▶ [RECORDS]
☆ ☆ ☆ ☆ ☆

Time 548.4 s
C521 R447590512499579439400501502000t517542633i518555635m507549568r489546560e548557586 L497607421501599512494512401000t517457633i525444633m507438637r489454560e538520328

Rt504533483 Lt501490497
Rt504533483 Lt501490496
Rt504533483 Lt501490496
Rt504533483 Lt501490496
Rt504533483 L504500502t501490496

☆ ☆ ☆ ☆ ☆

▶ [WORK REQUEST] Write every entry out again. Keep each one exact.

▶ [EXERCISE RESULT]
Time 548.4 s
C521 R447590512499579439400501502000t517542633i518555635m507549568r489546560e548557586 L497607421501599512494512401000t517457633i525444633m507438637r489454560e538520328

Rt504533483 Lt501490497
Rt504533483 Lt501490496
Rt504533483 Lt501490496
Rt504533483 Lt501490496
Rt504533483 L504500502t501490496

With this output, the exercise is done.